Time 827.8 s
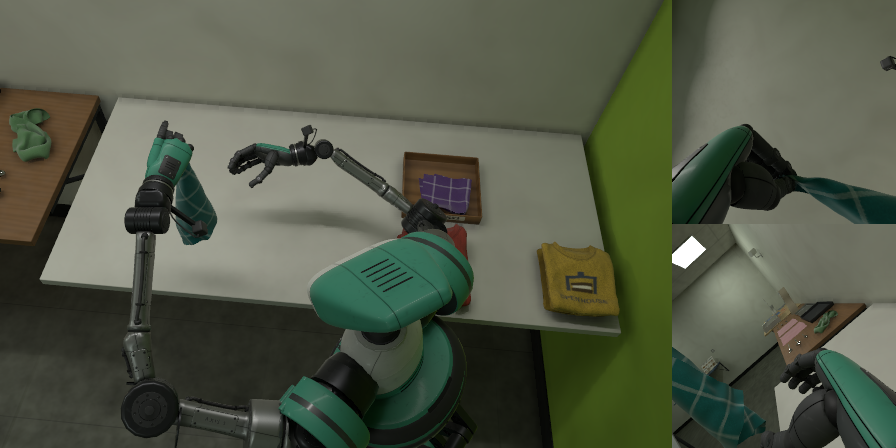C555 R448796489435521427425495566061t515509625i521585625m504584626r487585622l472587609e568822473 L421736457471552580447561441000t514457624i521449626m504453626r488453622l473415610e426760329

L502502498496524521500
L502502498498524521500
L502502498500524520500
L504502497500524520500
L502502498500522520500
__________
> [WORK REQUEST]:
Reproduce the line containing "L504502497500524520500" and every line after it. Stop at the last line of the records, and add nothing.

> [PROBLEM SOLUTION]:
L504502497500524520500
L502502498500522520500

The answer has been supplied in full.